How the Self Controls Its Brain
- Author: John Carew Eccles
- Language: English
- Subject: Psychology
- Publisher: Springer-Verlag
- Publication date: 1994
- Publication place: Australia
- Media type: Print
- ISBN: 3-540-56290-7
- OCLC: 29634892
- Dewey Decimal: 128/.2 20
- LC Class: B105.M55 .E33 1994

= How the Self Controls Its Brain =

1994 book by John Carew Eccles

How the Self Controls Its Brain is a book by Sir John Eccles, proposing a theory of philosophical dualism, and offering a justification of how there can be mind-brain action without violating the principle of the conservation of energy. The model was developed jointly with the nuclear physicist Friedrich Beck in the period 1991–1992.

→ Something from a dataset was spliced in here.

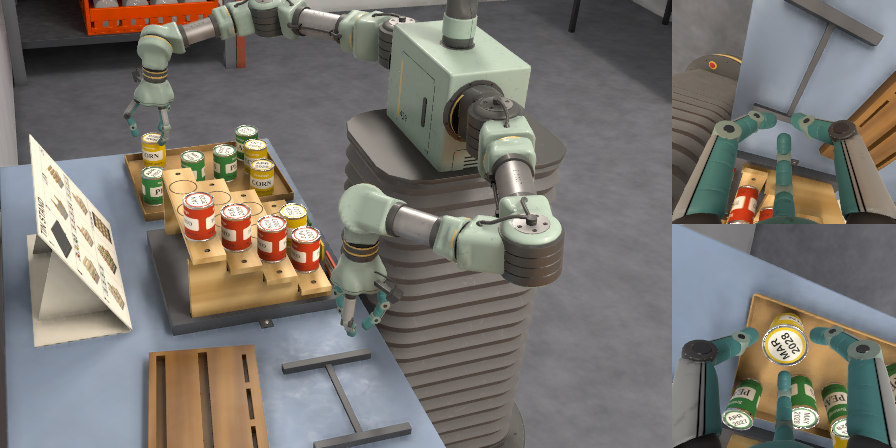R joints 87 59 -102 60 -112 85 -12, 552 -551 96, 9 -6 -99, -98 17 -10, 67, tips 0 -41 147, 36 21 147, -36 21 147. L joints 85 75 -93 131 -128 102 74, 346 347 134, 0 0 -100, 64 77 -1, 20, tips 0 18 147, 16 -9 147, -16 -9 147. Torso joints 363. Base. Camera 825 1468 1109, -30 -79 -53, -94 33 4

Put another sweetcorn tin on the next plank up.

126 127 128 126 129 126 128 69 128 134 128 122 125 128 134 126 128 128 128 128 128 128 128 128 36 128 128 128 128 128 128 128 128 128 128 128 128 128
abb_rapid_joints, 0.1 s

Eccles called the fundamental neural units of the cerebral cortex "dendrons", which are cylindrical bundles of neurons arranged vertically in the six outer layers or laminae of the cortex, each cylinder being about 60 micrometres in diameter. Eccles proposed that each of the 40 million dendrons is linked with a mental unit, or "psychon", representing a unitary conscious experience. In willed actions and thought, psychons act on dendrons and, for a moment, increase the probability of the firing of selected neurons through quantum tunneling effect in synaptic exocytosis, while in perception the reverse process takes place.

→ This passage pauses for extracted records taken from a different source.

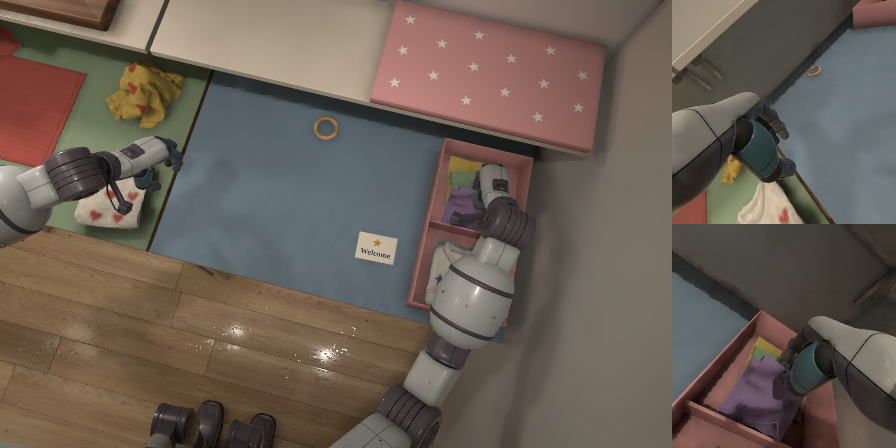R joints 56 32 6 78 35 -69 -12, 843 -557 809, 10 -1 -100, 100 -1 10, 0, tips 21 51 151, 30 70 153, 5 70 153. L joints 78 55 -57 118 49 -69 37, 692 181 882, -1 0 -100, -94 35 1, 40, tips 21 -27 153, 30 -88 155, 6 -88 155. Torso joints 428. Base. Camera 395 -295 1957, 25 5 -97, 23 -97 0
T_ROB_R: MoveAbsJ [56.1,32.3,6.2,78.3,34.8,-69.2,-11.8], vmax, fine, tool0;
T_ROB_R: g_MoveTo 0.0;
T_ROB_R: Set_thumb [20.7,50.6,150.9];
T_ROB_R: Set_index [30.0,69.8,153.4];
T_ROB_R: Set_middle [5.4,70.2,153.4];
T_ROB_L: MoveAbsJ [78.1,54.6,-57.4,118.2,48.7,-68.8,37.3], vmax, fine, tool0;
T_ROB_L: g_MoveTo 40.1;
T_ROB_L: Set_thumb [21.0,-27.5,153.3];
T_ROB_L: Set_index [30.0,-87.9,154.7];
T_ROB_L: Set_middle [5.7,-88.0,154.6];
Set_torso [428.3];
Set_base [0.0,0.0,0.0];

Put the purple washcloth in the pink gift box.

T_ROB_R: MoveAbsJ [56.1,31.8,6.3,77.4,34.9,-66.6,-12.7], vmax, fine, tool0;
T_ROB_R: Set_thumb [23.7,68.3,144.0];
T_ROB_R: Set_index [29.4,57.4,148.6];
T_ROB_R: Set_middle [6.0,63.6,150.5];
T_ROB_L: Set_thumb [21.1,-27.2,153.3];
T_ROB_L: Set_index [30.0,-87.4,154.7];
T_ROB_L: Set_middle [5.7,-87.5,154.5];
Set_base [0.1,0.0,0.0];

- Previous mention of the "psychon"

The earliest prior use of the word "psychon" with a similar meaning of an "element of consciousness" is in the book "Concerning Fluctuating and Inaudible Sounds" by K. Dunlap in 1908.
The most popular prior use is in Robert Heinlein's short story Gulf, wherein a character refers to the fastest speed of thought possible as "one psychon per chronon".